On se souvient que, sur ses vieux jours, d'Annunzio, cette pourriture
fascisante, possédait dans son parc la proue d'un torpilleur. Ses motifs
patriotiques ignorés, ce monument ne peut qu'apparaître plaisant.
En
étendant le détournement jusqu'aux réalisations de l'urbanisme, il ne
serait sans doute indifférent à personne que l'on reconstituât
minutieusement dans une ville tout un quartier d'une autre. L'existence,
qui ne sera jamais trop déroutante, s'en verrait réellement embellie.
Les
titres mêmes, comme on l'a déjà vu, sont un élément radical du
détournement. Ce fait découle de deux constatations générales qui sont,
d'une part, que tous les titres sont interchangeables, et d'autre part
qu'ils ont une importance déterminante dans plusieurs disciplines. Tous
les romans policiers de la "série noire" se ressemblent intensément, et
le seul effort de renouvellement portant sur le titre suffit à leur
conserver un public considérable. Dans la musique, un titre exerce
toujours une grande influence, et rien ne justifie vraiment son choix.
Il ne serait donc pas mauvais d'apporter une ultime correction au titre
de la "Symphonie héroïque" en en faisant, par exemple, une "Symphonie
Lénine".
Le
titre contribue fortement à détourner l'oeuvre, mais une réaction de
l'oeuvre sur le titre est inévitable. De sorte que l'on peut faire un
usage étendu de titres précis empruntés à des publications scientifiques
("Biologie littorale des mers tempérées") ou militaires ("Combats de
nuit des petites unités d'infanterie") ; et même de beaucoup de phrases
relevées dans les illustrés enfantins ("De merveilleux paysages
s'offrent à la vue des navigateurs").
Pour
finir, il nous faut citer brièvement quelques aspects de ce que nous
nommerons l'ultradétournement, c'est-à-dire les tendances du
détournement à s'appliquer dans la vie sociale quotidienne. Les gestes
et les mots peuvent être chargés d'autres sens, et l'ont été constamment
à travers l'histoire, pour des raisons pratiques. Les sociétés secrètes
de l'ancienne Chine disposaient d'un grand raffinement de signes de
reconnaissance, englobant la plupart des attitudes mondaines (manière de
disposer des tasses ; de boire ; citations de poèmes arrêtées à des
moments convenus).
Le
besoin d'une langue secrète, de mots de passe, est inséparable d'une
tendance au jeu. L'idée limite est que n'importe quel signe, n'importe
quel vocable, est susceptible d'être converti en autre chose, voire en
son contraire. Les insurgés royalistes de la Vendée, parce qu'affublés
de l'immonde effigie du coeur de Jésus, s'appelaient l'Armée Rouge. Dans
le domaine pourtant limité de la politique, cette expression a été
complètement détournée en un siècle.
Outre
le langage, il est possible de détourner par la même méthode le
vêtement, avec toute l'importance affective qu'il recèle. Là aussi, nous
trouvons la notion de déguisement en liaison étroite avec le jeu.

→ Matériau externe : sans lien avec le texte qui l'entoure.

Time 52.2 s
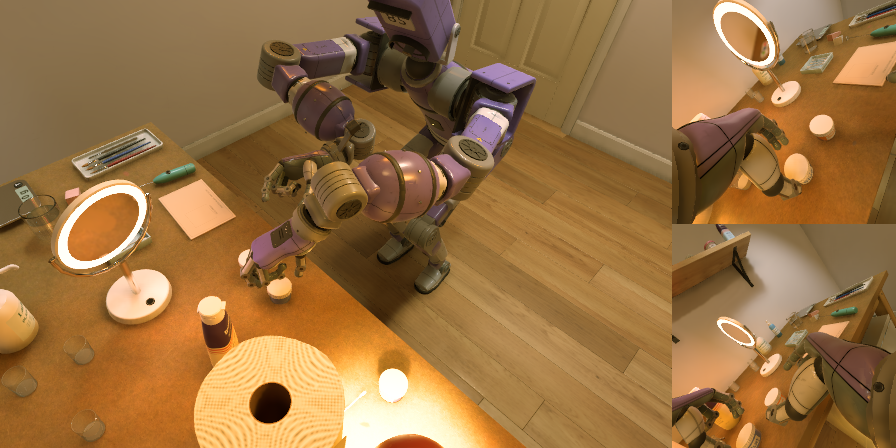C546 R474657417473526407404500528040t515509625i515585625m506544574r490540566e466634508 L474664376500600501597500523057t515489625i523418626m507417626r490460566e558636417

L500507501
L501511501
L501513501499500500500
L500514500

Enfin, quand on en arrive à construire des situations, but final de
toute notre activité, il sera loisible à tout un chacun de détourner des
situations entières en en changeant délibérément telle ou telle
condition déterminante.
Les
procédés que nous avons sommairement traités ici ne sont pas présentés
comme une intention qui nous serait propre, mais au contraire comme une
pratique assez communément répandue que nous nous proposons de
systématiser.
La
théorie du détournement par elle-même ne nous intéresse guère. Mais
nous la trouvons liée à presque tous les aspects constructifs de la
période de transition présituationniste. Son enrichissement, par la
pratique, apparaît donc comme nécessaire.
Nous remettons à plus tard le développement de ces thèses.